Читаем Религиозная память крестьянства в XX–XXI веках в селах Черноземья России полностью

Скорее всего, ведьмами в старину называли деревенских бабок-повитух, знакомых с различными приемами и в других болезнях, сведения о которых особенно нужны при их специальности. Если такие женщины в старину получили название знахарок или ведьм, то есть ведуний, сведущих, то, конечно, не в бранном или презираемом смысле, а если это слово со временем получило дурное значение, то, вероятно, вследствие дурных событий, и уже впоследствии слово «ведьма» стало бранным[136]. Часто к колдуну являются скорее за медицинской помощью, чем к священнику[137]. Хотя церковь, чтобы сохранить свою монополию на неизвестное и священное, приспосабливалась, принимая народные обычаи и традиции. Церковь изживала те элементы язычества, в которых было колдовство и волшебство. В то же время и сама она в своих формах несла определенный элемент магии. Служителям церкви приходилось признавать чудеса, практиковать заклинание и изгнание бесов, чтобы не оставлять этого народным целителям и знахарям. Крестьяне хотели сохранить большинство элементов своей религии, сочетать ее с официальным вероучением. Важный компонент народной религии – вера в волшебство и чудо – сохранился и существовал повсеместно[138]. В ряде интервью данного исследования присутствуют упоминания лечения различных заболеваний священнослужителями.

«Меня батюшка так научал, говорит, как лечат, у вас может… рожа, болезни такие небось, кровавая, жиловая, вихловая, и все рядить. Ты, говорит, читай двадцать раз “Отче”, двадцать “Богородицу”… Я однажды… прочитала, свою матерь лечила, прихожу, она говорит: у меня уже давно все прошло. Я молитвы читала. И сейчас батюшки могут лечить» (Каст., Ж, 1924).

Интересно отметить, что в ответах части респондентов всех трех поколений настоящего исследования, обращавшихся к знахарям, данная практика тесно связана с религиозным языком. На территории Черноземья знахарки использовали обращение к православным святым и к Богу.

Выводы

Подводя итоги нашего исследования, можно согласиться с выводами А. В. Кореневой, что «новая советская идеология конца 1920-х гг. практически ничего не изменила в религиозном сознании крестьян. Крестьянское мировоззрение, складывавшееся веками, успешно противостояло кризисам и потрясениям. Система семейных отношений, да и сама семья, поддерживаемая духами дома и духами предков, продолжала бытовать в деревне. Мир, по мнению верующего крестьянина, был чем-то оживленным, живущим своей жизнью. В религиозном мировоззрении людей исследуемого времени наблюдалась некоторая двойственность: существовали остатки древнего языческого мировоззрения, по которому человек одушевлял все явления природы, наполняя их живыми существами. Народная обрядность существовала в любых условиях, была чужда навязываемой государством идеологии и отражала черты традиционной народной культуры. В религиозной обрядности русского населения главную роль играла традиция соблюдения определенных действий, а не верность каким-либо религиозным догмам. В народной практике религиозный ритуал не столько выражал представления о мире, сколько выполнял компенсирующую функцию, выступая как средство решения практических проблем повседневной жизни»[139].

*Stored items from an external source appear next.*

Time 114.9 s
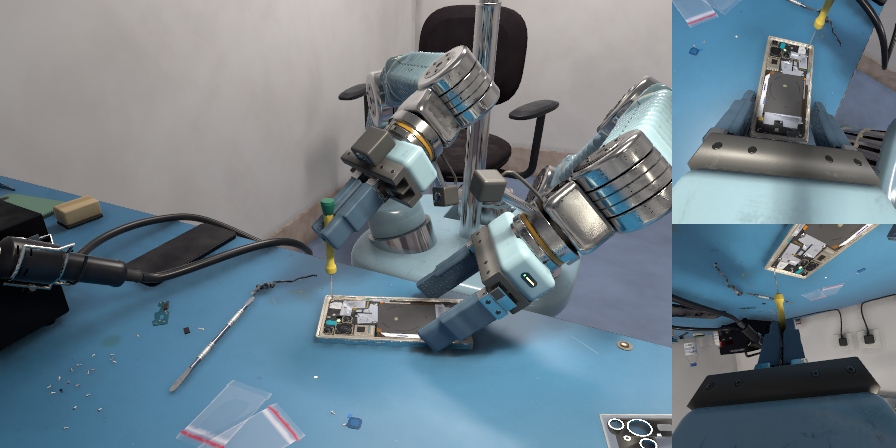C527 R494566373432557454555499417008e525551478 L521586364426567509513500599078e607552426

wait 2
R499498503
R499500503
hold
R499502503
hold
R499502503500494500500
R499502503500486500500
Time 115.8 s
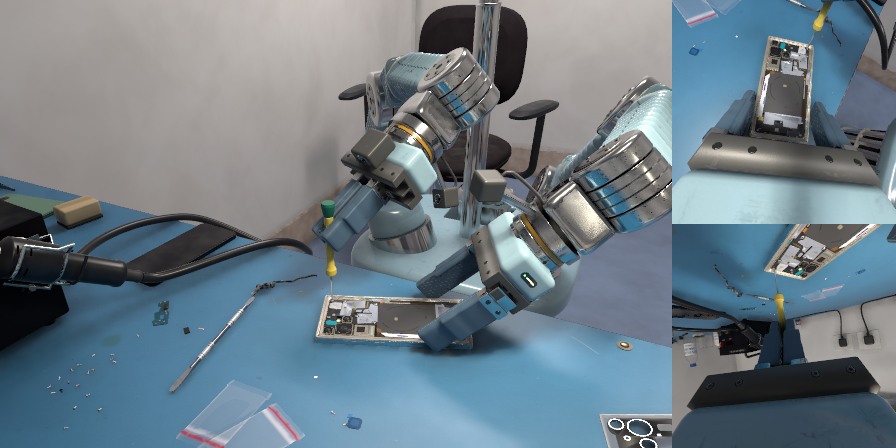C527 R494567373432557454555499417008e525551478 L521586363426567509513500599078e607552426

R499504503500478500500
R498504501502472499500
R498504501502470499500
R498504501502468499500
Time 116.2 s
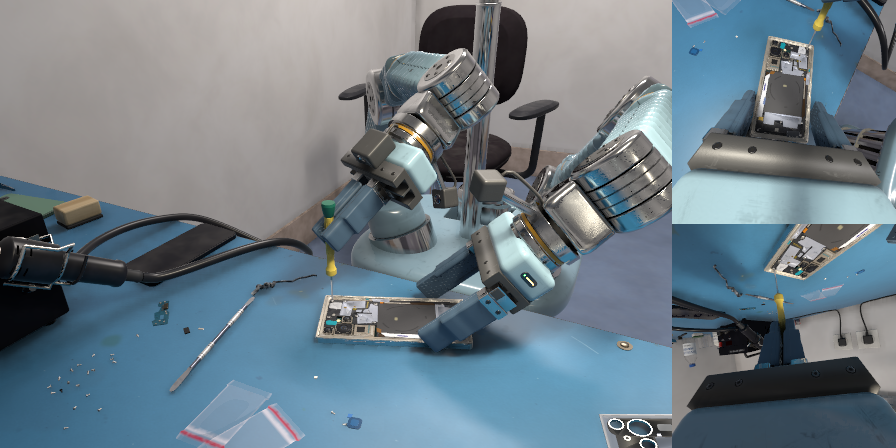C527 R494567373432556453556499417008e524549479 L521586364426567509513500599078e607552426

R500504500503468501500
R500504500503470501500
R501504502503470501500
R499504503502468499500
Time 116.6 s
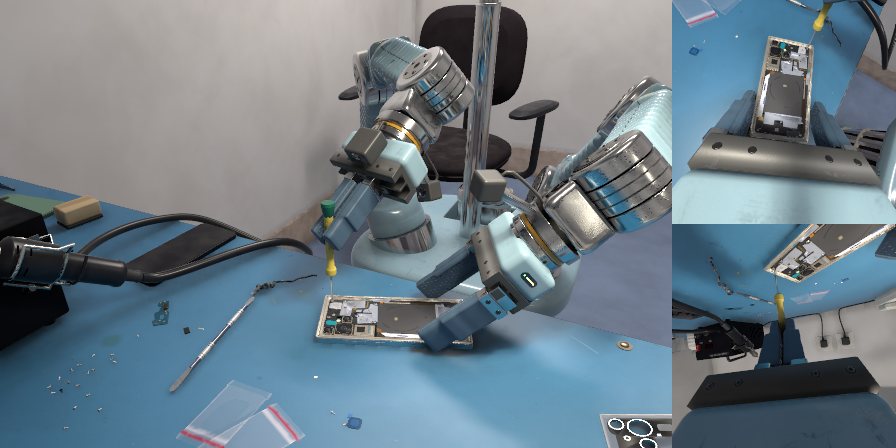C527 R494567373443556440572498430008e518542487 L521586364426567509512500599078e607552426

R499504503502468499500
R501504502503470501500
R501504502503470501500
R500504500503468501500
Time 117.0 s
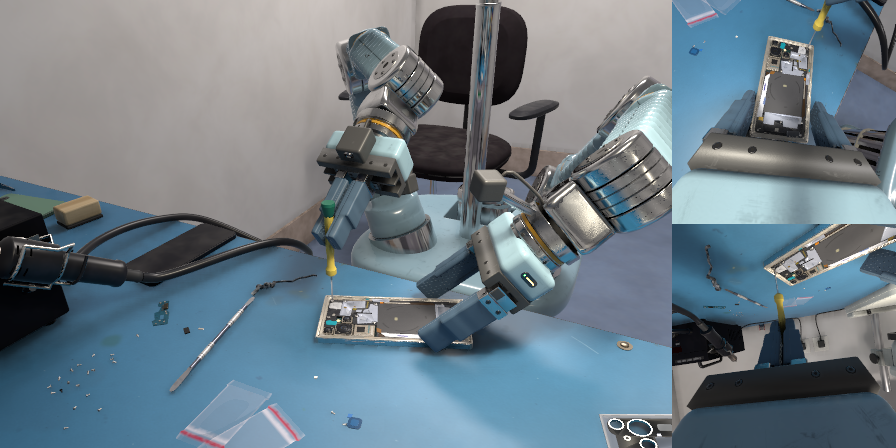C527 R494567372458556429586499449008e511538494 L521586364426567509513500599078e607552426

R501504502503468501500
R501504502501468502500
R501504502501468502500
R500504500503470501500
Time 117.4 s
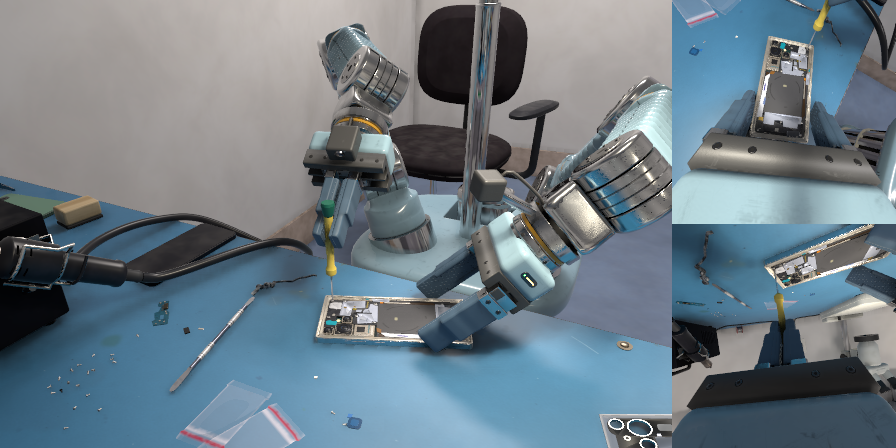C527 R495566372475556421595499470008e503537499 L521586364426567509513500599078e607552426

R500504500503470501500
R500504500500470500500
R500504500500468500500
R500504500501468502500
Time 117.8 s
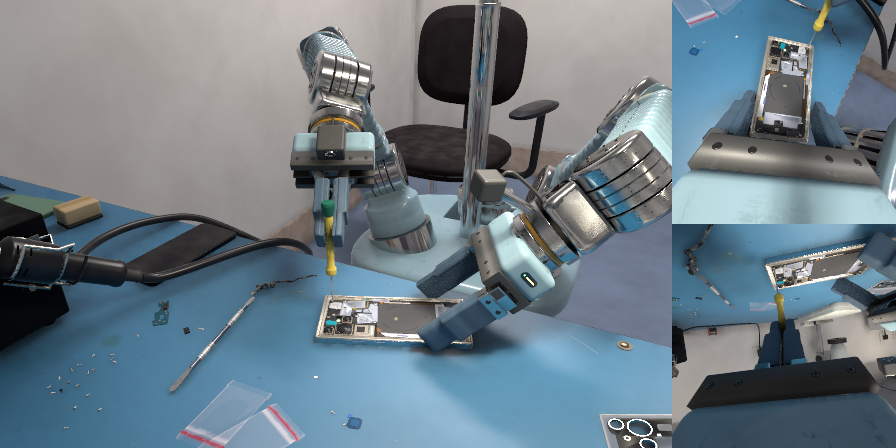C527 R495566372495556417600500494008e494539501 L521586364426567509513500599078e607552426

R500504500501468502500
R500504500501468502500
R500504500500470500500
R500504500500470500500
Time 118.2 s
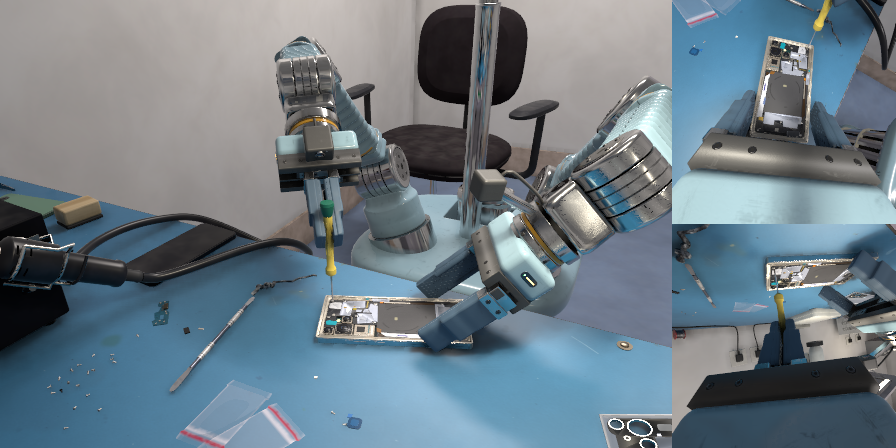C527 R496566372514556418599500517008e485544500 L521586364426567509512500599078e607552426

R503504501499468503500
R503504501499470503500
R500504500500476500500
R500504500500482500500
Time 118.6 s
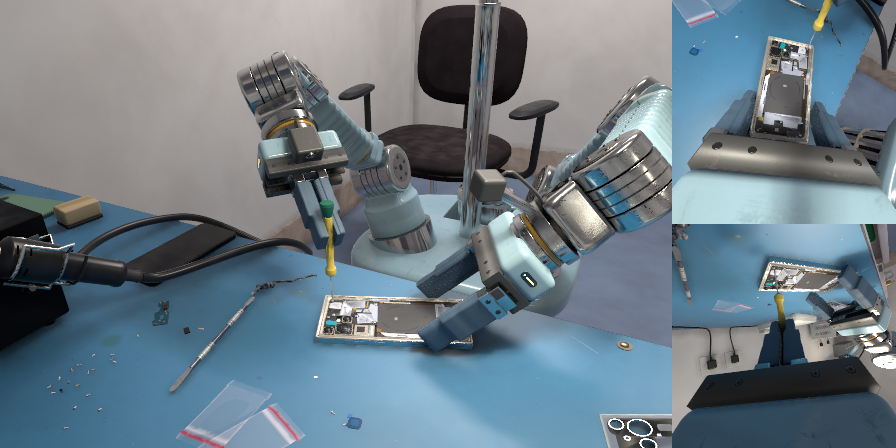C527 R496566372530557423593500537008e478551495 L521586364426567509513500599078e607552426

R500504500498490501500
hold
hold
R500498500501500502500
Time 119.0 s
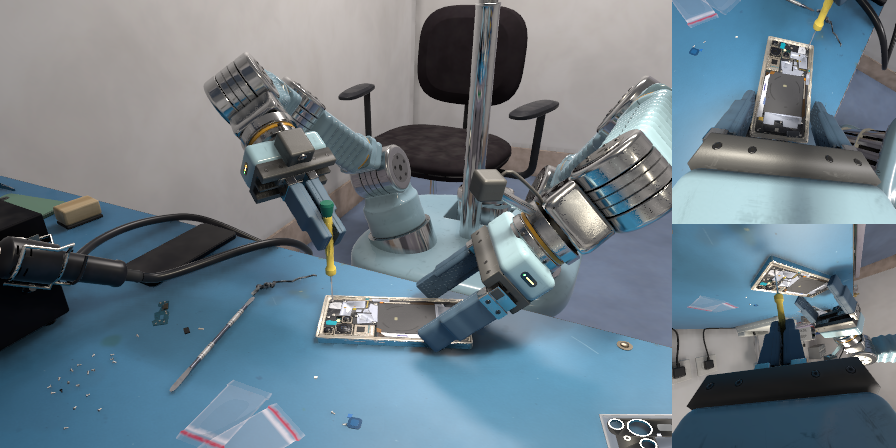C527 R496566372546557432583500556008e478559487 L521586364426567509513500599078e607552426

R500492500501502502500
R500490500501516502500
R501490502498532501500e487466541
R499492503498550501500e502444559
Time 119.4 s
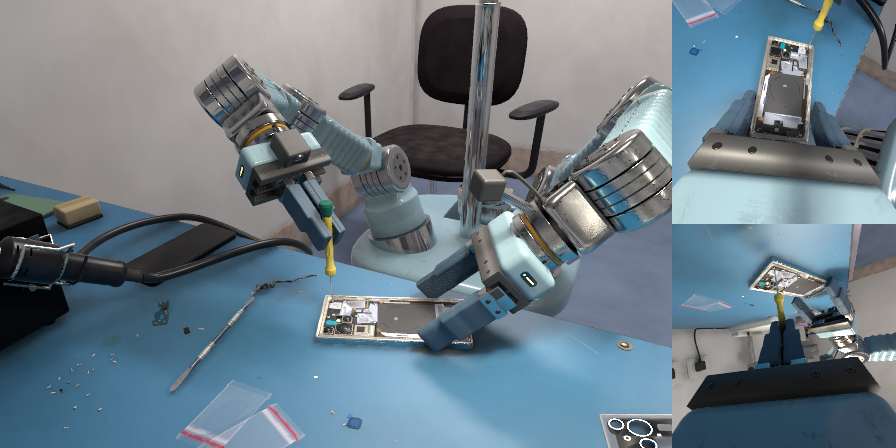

А. А. Панченко, описывая религиозность, говорил, что она «представляет собой особую форму мышления и мировоззрения»[140]. Если мы имеем в виду классическую религиозность, то говорим о религиозном сознании, мышлении и религиозном поведении как комплексе религиозных практик. Религиозное сознание, как и первичная социализация, формируется в детском возрасте и под воздействием примера членов семьи и значимых близких, а также узкого социума, в котором живет человек. Принадлежность к практикам религиозного характера и принятие религиозного поведения, опыта близких определяют особый вид мышления, который сохраняется на протяжении всей жизни человека.

Д. А. Аникин отмечает, что «религиозное сообщество образуется не только за счет общего комплекса религиозных норм, выражаемых в священных текстах и ритуализованных действах, но характеризуется общностью социальных практик, определяющих параметры соотношения сакрального и повседневного»[141]. При этом в рамках любой социальной практики религиозного характера крестьяне используют определенный язык и структурированное действие, наполненное религиозным мистическим смыслом, что позволяет религиозную память определить отдельным видом памяти, который имеет свои собственные особенности. Считаем важным отметить, что религиозные практики могут быть также индивидуальными (например, молитва) и направлены не на общину, а внутрь себя и обращены к сакральному напрямую.